- The Washington Times - Tuesday, February 18, 2014

Administrators at a hotel run by Iowa State University have given the boot to Bibles in their guest rooms after protest from a religious separatist group.

The push to remove the books began when a guest at the Hotel Memorial Union complained to Freedom From Religion Foundation about the “unwelcome religious propaganda in the bedside table,” according to a local NBC News affiliate.

The foundation, a nonprofit which advocates the separation of church and state, said the hotel is part of the Iowa public university system and, as such, cannot legally place the Bibles in the room. Doing so, the group argued, would constitute a support of one religion over another.

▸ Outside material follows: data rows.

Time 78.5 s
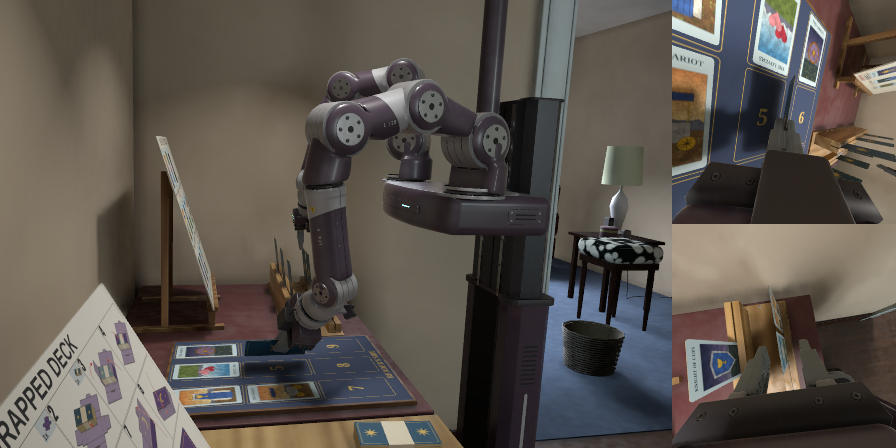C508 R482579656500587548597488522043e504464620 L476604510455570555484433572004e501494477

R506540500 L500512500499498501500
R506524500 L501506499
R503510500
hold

Starting March 1, the traditional Bibles in the nightstands will be no more, the hotel decided. The 52-room hotel will now confine its Bibles to its downstairs library and public reading room, the affiliate reported.

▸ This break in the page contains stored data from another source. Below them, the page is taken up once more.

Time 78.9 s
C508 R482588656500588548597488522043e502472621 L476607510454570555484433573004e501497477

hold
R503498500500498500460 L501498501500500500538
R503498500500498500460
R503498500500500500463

“We’re delighted to see reason and the Constitution prevailing,” Annie Laurie Gaylor, the foundation’s co-president, told the Blaze. “We can all sleep easier knowing secularism is being honored at our public universities.”

Iowa State is the second university the foundation has targeted in recent weeks. In January, the group prodded the University of Wisconsin-Extension, a facility of the state’s public university system, to also remove Bibles from all guest rooms at its conference center.